Originally, he planned to build an ice hockey and winter sports stadium, but the land was too small for such a huge project, so he decided to build Lucerna. Construction took place over 14 years between 1907 and 1921, spanning the entirety of the First World War.
The concept of the Japanese teahouse caught the eye of the developer Václav Havel, and he offered the Hlouch brothers the space to create their business.
Instead of vices?
In 1909, Czech World magazine featured the teahouse, encouraging Prague’s residents to descend into the “underground of Lucerna”.
“Like a colourful lantern, the colours of the Orient are shining,” the magazine continued, “girls in fiery robes are passing by. Would you like to have a cup of tea tonight? Escape for a moment from the peaceful flow of Czech life?”
The ‘geisha’ staffing the tearoom were Czech girls dressed in Japanese kimonos. The presence of geisha was suspicious to some Prague residents, who imagined the tearoom as a brothel of sorts.

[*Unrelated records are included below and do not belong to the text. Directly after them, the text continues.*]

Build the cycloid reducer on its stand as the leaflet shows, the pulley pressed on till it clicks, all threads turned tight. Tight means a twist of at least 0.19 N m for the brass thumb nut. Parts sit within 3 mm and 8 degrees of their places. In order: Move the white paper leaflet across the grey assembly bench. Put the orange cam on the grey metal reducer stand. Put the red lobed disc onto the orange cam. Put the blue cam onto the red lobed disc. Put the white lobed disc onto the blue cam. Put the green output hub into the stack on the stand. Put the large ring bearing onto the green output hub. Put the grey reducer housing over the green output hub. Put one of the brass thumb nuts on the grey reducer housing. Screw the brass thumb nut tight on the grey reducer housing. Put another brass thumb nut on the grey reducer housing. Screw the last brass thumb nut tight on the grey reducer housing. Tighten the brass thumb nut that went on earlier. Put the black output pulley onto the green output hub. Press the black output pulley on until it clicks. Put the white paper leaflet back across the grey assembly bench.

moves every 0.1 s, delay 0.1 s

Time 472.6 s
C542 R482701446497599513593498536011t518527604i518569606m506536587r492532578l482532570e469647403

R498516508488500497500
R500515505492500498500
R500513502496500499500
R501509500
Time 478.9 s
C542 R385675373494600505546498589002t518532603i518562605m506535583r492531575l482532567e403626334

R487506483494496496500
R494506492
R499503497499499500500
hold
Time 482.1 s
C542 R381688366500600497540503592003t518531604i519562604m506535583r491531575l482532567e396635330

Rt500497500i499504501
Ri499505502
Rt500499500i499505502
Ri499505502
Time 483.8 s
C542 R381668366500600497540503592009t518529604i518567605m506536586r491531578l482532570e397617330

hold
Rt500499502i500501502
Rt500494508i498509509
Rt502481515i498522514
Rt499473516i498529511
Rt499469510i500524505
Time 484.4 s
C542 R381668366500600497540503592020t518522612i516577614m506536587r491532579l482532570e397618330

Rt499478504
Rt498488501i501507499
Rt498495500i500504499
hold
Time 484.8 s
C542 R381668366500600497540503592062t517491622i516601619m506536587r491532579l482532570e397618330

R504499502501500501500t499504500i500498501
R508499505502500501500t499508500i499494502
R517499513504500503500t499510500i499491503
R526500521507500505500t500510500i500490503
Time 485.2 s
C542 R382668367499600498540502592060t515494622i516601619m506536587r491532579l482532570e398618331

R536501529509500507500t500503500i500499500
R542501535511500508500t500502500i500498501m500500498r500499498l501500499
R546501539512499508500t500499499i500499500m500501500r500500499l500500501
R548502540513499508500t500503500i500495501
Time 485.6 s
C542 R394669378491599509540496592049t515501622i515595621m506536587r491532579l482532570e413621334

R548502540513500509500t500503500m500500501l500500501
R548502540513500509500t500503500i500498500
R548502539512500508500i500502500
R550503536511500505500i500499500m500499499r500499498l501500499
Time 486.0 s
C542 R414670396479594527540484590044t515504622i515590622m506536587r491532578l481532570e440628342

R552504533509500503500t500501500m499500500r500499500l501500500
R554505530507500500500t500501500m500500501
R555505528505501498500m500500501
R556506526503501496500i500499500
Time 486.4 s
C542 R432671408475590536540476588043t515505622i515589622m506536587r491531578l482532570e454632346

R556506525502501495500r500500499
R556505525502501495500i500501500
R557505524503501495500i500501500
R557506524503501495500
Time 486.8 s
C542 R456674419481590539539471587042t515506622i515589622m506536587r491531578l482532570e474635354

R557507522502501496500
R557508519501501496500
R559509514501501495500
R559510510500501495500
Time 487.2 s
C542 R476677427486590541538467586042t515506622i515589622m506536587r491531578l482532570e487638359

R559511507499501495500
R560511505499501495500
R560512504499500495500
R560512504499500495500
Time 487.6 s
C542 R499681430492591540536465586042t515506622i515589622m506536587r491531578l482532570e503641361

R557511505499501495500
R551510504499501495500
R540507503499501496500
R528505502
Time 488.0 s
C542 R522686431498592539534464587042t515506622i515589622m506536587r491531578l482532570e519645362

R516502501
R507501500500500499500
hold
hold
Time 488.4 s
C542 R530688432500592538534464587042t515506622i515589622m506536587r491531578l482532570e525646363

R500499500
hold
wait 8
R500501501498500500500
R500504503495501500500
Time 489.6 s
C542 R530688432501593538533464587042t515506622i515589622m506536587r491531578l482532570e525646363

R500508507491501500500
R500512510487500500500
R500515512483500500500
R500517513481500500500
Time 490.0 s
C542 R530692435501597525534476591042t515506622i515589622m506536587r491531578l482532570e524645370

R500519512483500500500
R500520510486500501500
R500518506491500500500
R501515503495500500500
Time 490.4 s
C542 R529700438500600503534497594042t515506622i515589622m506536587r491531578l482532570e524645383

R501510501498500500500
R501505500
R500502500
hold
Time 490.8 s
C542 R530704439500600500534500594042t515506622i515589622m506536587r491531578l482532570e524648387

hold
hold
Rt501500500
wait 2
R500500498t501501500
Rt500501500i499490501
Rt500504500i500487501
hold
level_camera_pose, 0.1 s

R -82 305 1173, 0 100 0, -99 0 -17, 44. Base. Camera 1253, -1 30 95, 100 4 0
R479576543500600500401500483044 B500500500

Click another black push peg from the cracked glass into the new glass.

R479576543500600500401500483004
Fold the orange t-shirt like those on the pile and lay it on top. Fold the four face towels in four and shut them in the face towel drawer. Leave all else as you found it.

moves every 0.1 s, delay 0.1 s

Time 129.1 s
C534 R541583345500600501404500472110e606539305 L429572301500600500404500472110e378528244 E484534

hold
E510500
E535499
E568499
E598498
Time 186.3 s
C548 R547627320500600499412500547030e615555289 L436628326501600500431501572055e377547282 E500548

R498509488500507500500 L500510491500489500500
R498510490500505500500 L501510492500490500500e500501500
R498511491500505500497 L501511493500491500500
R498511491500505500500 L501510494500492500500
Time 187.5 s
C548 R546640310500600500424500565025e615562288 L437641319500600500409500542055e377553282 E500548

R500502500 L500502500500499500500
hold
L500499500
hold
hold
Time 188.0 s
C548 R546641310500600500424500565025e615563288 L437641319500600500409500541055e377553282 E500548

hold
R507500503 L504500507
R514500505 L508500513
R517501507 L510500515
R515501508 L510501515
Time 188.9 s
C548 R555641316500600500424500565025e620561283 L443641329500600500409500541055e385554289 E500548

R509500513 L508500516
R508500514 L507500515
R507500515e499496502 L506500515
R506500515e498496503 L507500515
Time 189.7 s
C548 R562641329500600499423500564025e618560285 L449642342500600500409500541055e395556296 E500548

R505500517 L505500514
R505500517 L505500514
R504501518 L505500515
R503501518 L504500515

The newspapers of the time set the record straight. In 1910 the Mládenec magazine printed the following: “An explanation is needed for the article about the Geisha in the last issue. By the word ”geisha”, the writer meant a girl intended to serve guests. As is well known, in Japan they have their own teahouses instead of our restaurants and one of them was opened in Prague. The Yokohama Teahouse is a purely Czech establishment and we know nothing derogatory about it.”
The business proved to be popular among Prague residents and enjoyed a great boom for several years. However, at the end of the 1920s, the owners ran into financial difficulties and had to close the teahouse.
The Yokohama Teahouse was replaced by the restaurant Zimní zahrada.